I have been expanding at net a fair bit, also reformatting (more numbered environments) and re-arranging (more subsections, the order of some paragraphs reversed, where it seemed to help the reader).
Mainly I wanted to, and did, add statement and detailed proof of these four facts:
(The last of these statements I also copied to a stand-alone entry compact spaces equivalently have converging subnet of every net. )
Most of the other edits to the entry that I did were meant to make the statement of these proofs flow nicely. To that end for example I made explicit the classes of examples of directed sets that are needed in the proofs, in a Backgrounds-subsection “Directed sets”.

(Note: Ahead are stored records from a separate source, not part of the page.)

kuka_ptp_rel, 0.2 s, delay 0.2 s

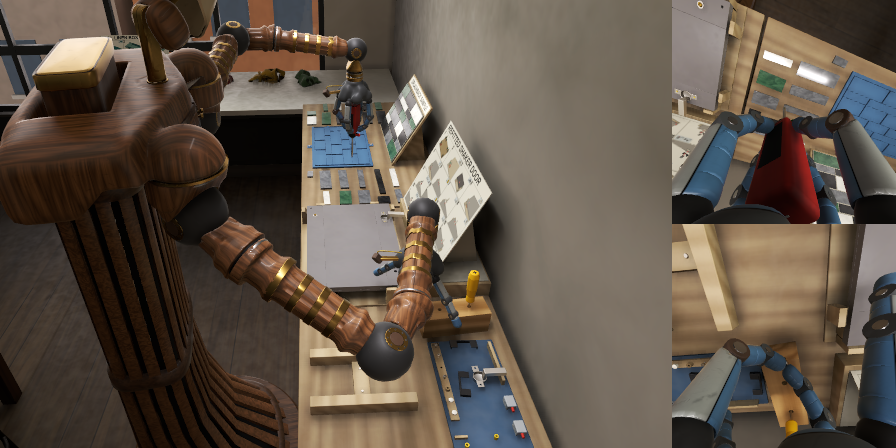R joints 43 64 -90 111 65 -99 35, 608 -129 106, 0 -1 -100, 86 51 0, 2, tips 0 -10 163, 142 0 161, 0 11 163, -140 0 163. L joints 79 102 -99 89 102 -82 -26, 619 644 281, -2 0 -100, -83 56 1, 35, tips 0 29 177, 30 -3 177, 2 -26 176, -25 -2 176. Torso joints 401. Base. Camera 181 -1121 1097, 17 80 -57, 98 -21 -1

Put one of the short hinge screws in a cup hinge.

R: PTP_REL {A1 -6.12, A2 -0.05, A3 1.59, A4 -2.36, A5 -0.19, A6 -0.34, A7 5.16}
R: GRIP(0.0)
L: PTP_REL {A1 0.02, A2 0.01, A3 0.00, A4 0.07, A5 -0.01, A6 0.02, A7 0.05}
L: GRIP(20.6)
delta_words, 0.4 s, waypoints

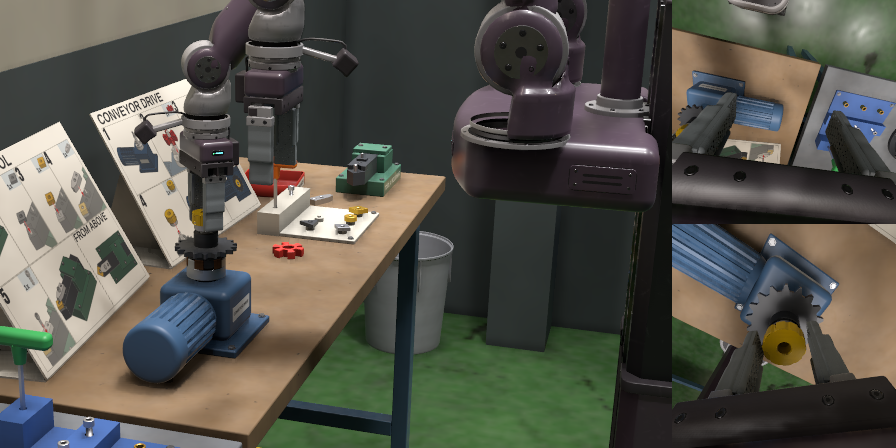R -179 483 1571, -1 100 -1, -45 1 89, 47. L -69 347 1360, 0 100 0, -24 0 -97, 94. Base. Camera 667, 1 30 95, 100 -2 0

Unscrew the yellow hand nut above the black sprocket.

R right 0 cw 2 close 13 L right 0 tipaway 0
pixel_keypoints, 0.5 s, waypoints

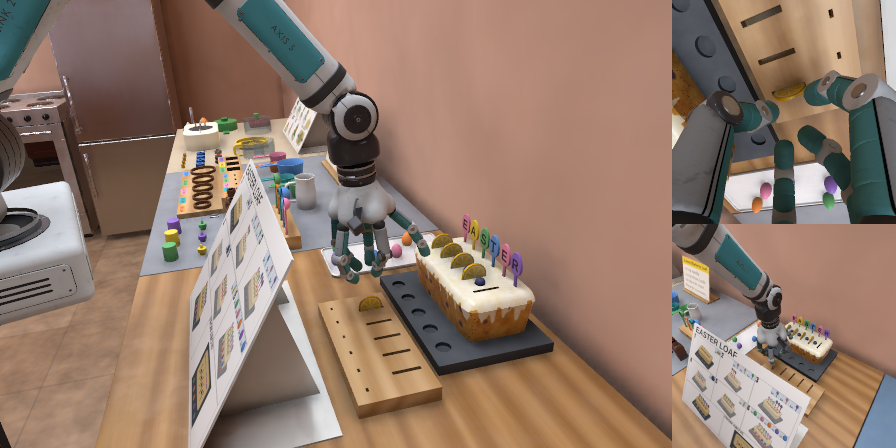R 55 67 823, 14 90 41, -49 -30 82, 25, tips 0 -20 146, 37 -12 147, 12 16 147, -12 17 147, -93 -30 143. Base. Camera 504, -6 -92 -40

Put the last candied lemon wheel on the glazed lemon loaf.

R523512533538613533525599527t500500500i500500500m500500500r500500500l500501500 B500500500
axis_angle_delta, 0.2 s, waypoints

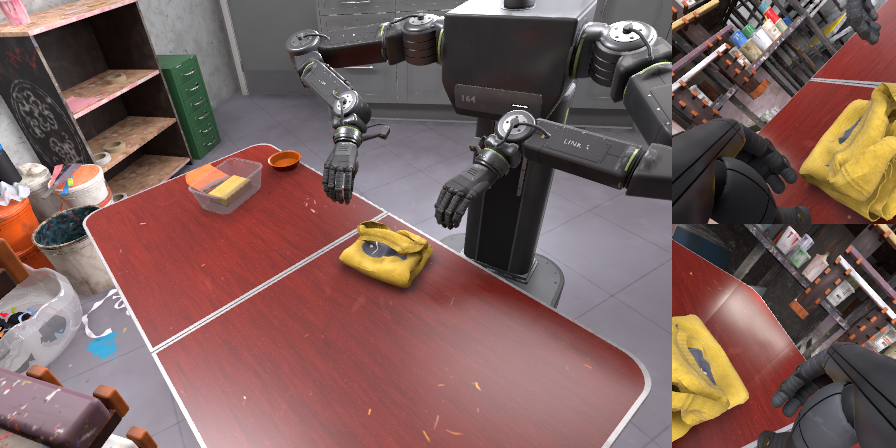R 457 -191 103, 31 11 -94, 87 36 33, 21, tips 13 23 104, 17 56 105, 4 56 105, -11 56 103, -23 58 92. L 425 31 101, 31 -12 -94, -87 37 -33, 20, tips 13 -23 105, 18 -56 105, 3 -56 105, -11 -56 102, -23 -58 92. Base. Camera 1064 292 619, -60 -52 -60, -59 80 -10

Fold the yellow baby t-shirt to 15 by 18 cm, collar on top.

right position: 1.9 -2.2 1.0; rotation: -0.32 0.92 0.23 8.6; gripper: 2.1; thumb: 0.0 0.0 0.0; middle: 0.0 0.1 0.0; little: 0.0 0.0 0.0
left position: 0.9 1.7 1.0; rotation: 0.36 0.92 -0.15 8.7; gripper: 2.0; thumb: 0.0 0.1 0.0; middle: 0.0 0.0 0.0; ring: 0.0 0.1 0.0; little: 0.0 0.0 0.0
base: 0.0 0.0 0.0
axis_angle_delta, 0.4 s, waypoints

And since I added all these proofs in the subsection “Relation to topology” (now “Properties – Relation to topology”) I moved the plain definition of convergence of nets in topological spaces, which used to be there, to the section Definition – Nets.
At other places I simply expanded out the originally somewhat terse discussion to (hopefully) more easily readible text, such as in the section Nets and filters.
Finally, I considerably expanded the Idea-section.
All in all, while I did edit a lot, I tried to retain everything that used to be there, if maybe slightly re-arranged. But Toby should please check if he can live with the edits.
The correspondence betwen nets and filters seems very reminiscent of the correspondence between fibrations and presheaves, especially the construction of a filter net as a directed system of pointed sets seems very similar to the Grothendieck construction
Is there any way to make this analogy more precise?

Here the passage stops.